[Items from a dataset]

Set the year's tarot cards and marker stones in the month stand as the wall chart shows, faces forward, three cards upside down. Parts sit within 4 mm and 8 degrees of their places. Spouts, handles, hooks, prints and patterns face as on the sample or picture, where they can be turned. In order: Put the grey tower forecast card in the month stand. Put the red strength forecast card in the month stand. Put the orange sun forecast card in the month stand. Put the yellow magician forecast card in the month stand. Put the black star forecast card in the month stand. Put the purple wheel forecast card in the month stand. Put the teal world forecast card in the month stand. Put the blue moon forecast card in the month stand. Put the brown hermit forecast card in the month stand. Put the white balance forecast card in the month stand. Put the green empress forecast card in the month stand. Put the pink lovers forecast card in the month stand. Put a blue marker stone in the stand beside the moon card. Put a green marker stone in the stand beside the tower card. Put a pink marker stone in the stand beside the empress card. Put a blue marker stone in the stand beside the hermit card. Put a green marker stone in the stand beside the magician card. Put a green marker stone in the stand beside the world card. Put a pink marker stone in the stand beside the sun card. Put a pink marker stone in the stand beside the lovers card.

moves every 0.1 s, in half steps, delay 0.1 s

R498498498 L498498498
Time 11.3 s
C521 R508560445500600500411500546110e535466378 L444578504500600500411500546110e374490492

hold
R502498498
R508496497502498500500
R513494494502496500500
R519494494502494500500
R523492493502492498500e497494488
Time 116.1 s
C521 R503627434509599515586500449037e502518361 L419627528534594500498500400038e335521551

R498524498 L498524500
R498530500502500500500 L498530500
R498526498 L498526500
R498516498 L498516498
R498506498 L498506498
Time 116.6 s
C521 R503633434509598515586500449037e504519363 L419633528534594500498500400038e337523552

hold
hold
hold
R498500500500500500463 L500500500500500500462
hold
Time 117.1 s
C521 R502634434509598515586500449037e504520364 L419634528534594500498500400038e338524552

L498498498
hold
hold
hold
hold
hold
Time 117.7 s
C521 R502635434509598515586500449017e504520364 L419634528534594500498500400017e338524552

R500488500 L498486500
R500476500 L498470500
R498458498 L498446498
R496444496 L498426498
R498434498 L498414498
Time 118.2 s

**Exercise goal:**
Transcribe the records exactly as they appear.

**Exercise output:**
Set the year's tarot cards and marker stones in the month stand as the wall chart shows, faces forward, three cards upside down. Parts sit within 4 mm and 8 degrees of their places. Spouts, handles, hooks, prints and patterns face as on the sample or picture, where they can be turned. In order: Put the grey tower forecast card in the month stand. Put the red strength forecast card in the month stand. Put the orange sun forecast card in the month stand. Put the yellow magician forecast card in the month stand. Put the black star forecast card in the month stand. Put the purple wheel forecast card in the month stand. Put the teal world forecast card in the month stand. Put the blue moon forecast card in the month stand. Put the brown hermit forecast card in the month stand. Put the white balance forecast card in the month stand. Put the green empress forecast card in the month stand. Put the pink lovers forecast card in the month stand. Put a blue marker stone in the stand beside the moon card. Put a green marker stone in the stand beside the tower card. Put a pink marker stone in the stand beside the empress card. Put a blue marker stone in the stand beside the hermit card. Put a green marker stone in the stand beside the magician card. Put a green marker stone in the stand beside the world card. Put a pink marker stone in the stand beside the sun card. Put a pink marker stone in the stand beside the lovers card.

moves every 0.1 s, in half steps, delay 0.1 s

R498498498 L498498498
Time 11.3 s
C521 R508560445500600500411500546110e535466378 L444578504500600500411500546110e374490492

hold
R502498498
R508496497502498500500
R513494494502496500500
R519494494502494500500
R523492493502492498500e497494488
Time 116.1 s
C521 R503627434509599515586500449037e502518361 L419627528534594500498500400038e335521551

R498524498 L498524500
R498530500502500500500 L498530500
R498526498 L498526500
R498516498 L498516498
R498506498 L498506498
Time 116.6 s
C521 R503633434509598515586500449037e504519363 L419633528534594500498500400038e337523552

hold
hold
hold
R498500500500500500463 L500500500500500500462
hold
Time 117.1 s
C521 R502634434509598515586500449037e504520364 L419634528534594500498500400038e338524552

L498498498
hold
hold
hold
hold
hold
Time 117.7 s
C521 R502635434509598515586500449017e504520364 L419634528534594500498500400017e338524552

R500488500 L498486500
R500476500 L498470500
R498458498 L498446498
R496444496 L498426498
R498434498 L498414498
Time 118.2 s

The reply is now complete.